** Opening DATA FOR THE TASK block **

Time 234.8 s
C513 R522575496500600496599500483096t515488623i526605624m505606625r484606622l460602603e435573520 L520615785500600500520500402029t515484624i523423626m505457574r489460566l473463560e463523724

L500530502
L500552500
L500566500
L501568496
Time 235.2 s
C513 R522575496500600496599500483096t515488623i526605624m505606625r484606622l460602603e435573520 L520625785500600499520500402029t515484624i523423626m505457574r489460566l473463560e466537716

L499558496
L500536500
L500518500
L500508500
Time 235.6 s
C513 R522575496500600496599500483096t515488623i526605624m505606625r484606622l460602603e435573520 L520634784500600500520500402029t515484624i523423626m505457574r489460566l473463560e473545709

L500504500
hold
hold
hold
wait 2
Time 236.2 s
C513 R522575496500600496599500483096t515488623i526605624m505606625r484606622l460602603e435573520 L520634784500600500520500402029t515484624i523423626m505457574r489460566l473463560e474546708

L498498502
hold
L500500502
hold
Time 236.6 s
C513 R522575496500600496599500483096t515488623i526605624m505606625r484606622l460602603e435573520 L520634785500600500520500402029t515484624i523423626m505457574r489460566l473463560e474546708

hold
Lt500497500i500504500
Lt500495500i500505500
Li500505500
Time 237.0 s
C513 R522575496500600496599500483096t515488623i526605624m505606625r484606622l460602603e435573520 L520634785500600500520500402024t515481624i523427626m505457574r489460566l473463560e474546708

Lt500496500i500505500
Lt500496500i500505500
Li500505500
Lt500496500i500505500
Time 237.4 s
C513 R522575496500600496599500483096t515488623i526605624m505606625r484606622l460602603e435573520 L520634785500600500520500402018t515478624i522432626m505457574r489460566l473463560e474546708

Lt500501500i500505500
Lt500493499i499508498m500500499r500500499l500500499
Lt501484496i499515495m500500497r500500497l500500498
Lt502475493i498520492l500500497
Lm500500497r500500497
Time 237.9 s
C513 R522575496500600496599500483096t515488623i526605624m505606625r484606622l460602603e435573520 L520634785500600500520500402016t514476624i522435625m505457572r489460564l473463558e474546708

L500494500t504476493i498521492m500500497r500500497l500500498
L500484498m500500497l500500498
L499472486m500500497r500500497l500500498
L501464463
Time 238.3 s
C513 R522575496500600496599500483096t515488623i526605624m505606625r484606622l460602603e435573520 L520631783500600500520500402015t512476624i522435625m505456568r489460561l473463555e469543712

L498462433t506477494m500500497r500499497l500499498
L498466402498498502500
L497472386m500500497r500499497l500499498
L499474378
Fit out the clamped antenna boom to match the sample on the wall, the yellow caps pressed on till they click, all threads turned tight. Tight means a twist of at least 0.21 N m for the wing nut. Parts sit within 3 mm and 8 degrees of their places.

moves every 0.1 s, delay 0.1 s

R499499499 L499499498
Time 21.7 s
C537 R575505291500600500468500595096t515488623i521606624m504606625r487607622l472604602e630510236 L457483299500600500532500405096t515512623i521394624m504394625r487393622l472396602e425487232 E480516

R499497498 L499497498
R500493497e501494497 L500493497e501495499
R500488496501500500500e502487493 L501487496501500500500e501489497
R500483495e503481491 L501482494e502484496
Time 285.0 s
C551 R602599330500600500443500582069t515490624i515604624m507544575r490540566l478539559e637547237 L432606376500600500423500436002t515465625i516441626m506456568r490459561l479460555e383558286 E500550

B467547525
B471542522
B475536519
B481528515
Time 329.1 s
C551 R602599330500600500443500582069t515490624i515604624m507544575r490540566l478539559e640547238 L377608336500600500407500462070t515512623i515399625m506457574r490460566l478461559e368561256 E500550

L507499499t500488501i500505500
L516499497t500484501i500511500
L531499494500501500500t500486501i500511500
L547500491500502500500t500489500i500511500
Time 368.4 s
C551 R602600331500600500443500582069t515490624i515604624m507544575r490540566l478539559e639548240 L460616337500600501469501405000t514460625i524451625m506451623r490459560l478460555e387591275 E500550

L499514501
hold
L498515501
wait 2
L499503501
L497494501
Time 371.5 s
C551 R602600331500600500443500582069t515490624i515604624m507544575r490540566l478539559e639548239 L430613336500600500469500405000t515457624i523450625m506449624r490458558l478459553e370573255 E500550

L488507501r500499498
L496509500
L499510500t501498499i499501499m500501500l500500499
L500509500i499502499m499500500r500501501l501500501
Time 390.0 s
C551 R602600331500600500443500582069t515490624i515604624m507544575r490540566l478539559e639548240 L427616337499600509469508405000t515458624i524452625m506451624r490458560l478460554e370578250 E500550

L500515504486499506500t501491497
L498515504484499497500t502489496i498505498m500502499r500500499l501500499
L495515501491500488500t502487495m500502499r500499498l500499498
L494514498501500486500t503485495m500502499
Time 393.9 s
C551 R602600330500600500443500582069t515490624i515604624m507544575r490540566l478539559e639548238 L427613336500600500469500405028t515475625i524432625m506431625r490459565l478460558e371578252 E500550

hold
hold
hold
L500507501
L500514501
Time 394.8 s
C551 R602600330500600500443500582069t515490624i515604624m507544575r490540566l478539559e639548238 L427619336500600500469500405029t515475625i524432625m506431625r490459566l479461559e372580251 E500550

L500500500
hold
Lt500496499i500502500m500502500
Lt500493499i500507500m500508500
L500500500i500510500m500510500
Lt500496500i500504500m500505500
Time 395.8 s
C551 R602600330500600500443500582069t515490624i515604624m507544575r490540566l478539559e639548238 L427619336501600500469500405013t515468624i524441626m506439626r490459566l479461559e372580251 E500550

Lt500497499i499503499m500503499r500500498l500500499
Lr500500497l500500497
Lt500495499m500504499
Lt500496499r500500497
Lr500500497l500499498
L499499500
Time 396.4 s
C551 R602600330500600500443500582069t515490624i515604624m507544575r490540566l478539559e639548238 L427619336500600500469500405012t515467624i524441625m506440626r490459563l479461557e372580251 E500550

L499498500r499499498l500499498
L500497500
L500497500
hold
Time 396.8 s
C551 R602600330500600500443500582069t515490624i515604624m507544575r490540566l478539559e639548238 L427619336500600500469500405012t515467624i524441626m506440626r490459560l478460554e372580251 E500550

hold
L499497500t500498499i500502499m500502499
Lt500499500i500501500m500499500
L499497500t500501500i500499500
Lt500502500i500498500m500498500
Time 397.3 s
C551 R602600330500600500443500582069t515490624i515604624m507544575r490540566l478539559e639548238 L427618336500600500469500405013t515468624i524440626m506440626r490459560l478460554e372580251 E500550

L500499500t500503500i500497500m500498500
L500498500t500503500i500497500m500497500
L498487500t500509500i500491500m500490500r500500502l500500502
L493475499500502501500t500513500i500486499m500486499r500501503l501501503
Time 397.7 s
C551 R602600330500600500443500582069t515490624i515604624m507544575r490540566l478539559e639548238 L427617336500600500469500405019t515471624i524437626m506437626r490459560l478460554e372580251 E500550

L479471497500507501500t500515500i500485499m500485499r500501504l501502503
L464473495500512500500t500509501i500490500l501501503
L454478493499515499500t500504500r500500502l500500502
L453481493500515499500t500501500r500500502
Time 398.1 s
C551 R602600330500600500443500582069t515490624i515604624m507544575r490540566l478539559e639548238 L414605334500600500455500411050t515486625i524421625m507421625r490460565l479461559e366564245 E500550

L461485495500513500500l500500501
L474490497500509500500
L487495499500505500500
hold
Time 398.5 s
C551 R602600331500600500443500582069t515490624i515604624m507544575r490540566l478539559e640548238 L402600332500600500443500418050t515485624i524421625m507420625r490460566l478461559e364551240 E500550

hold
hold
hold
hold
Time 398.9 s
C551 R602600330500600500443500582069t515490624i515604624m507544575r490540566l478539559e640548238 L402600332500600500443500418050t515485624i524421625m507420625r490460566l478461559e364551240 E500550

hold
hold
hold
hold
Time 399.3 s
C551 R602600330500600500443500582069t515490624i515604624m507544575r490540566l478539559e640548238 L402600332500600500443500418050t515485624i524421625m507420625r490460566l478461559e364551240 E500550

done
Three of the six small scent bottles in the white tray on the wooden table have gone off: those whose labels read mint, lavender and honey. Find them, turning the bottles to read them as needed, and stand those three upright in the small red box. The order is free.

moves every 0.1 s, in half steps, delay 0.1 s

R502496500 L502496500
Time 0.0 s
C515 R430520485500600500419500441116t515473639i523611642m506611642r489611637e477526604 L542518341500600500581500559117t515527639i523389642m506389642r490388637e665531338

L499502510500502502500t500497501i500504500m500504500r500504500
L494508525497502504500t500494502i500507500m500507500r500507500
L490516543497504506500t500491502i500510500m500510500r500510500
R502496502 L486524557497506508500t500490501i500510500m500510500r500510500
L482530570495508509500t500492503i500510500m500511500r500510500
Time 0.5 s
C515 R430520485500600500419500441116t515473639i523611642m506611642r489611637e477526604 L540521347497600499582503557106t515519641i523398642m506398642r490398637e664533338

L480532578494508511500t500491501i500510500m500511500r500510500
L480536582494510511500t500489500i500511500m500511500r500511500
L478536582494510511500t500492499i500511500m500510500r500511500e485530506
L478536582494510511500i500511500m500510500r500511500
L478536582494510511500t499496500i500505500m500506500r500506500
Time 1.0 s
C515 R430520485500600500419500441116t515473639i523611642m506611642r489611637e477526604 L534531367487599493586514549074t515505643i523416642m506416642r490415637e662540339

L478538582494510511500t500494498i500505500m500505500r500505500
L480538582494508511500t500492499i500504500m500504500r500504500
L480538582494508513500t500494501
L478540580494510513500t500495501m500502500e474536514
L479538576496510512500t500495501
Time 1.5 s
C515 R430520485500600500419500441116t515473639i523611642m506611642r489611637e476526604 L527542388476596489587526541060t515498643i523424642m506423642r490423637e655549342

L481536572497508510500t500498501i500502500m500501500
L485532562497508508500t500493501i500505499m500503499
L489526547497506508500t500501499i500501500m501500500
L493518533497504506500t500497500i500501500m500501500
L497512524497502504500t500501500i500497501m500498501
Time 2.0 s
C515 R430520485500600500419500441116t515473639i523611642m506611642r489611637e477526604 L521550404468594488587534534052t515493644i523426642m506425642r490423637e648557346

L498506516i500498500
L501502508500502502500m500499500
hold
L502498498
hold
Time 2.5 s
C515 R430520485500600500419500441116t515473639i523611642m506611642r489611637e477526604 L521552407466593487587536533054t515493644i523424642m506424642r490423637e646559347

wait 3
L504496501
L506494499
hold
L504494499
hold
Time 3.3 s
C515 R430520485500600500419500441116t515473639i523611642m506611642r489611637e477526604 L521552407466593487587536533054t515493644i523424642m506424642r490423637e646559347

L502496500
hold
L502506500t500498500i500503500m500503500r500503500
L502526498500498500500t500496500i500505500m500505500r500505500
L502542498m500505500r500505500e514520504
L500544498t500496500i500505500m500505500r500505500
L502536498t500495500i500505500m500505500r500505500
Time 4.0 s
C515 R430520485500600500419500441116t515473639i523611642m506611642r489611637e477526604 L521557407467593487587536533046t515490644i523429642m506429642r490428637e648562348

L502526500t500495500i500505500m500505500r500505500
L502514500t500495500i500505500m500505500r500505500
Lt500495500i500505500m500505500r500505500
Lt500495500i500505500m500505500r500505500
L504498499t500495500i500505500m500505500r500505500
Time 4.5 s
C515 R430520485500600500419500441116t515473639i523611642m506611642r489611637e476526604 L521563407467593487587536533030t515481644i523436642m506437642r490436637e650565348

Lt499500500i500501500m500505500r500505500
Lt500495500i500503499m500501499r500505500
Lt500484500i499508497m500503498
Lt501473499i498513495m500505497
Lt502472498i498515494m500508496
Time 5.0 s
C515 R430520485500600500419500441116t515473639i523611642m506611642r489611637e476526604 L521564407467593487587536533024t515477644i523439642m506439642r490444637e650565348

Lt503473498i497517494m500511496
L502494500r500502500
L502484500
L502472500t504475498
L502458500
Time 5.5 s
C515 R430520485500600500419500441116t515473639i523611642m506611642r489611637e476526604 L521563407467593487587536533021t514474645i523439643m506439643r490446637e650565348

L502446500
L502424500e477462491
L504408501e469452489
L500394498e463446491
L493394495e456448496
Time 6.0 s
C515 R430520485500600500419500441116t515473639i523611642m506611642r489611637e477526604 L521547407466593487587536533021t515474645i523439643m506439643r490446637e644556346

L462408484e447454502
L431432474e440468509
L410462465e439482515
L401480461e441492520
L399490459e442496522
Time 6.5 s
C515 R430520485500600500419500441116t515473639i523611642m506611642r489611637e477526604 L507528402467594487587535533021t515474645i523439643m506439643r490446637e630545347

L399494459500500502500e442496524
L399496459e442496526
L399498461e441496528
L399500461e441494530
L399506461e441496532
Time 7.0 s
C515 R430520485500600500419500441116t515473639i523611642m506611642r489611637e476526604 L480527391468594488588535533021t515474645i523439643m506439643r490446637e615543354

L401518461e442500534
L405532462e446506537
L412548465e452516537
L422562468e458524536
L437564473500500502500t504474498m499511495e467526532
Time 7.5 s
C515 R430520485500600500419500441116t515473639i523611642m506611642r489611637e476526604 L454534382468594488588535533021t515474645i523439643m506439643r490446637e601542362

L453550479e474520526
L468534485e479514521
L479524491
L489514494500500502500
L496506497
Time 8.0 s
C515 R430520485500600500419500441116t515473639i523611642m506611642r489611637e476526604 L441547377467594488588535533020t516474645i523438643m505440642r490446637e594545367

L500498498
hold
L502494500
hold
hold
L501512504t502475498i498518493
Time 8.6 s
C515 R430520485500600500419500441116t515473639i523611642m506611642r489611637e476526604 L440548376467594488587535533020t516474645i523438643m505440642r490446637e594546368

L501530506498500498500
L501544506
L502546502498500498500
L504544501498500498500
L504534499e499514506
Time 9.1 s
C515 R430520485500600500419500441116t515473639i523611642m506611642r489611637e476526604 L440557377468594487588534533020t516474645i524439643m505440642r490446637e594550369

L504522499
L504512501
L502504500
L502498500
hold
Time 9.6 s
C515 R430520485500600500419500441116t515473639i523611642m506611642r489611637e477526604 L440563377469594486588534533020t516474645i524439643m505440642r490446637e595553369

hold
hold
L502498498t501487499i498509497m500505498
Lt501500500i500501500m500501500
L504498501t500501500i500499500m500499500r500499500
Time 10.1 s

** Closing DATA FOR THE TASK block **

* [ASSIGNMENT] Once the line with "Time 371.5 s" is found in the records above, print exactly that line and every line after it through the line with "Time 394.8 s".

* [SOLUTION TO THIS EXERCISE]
Time 371.5 s
C551 R602600331500600500443500582069t515490624i515604624m507544575r490540566l478539559e639548239 L430613336500600500469500405000t515457624i523450625m506449624r490458558l478459553e370573255 E500550

L488507501r500499498
L496509500
L499510500t501498499i499501499m500501500l500500499
L500509500i499502499m499500500r500501501l501500501
Time 390.0 s
C551 R602600331500600500443500582069t515490624i515604624m507544575r490540566l478539559e639548240 L427616337499600509469508405000t515458624i524452625m506451624r490458560l478460554e370578250 E500550

L500515504486499506500t501491497
L498515504484499497500t502489496i498505498m500502499r500500499l501500499
L495515501491500488500t502487495m500502499r500499498l500499498
L494514498501500486500t503485495m500502499
Time 393.9 s
C551 R602600330500600500443500582069t515490624i515604624m507544575r490540566l478539559e639548238 L427613336500600500469500405028t515475625i524432625m506431625r490459565l478460558e371578252 E500550

hold
hold
hold
L500507501
L500514501
Time 394.8 s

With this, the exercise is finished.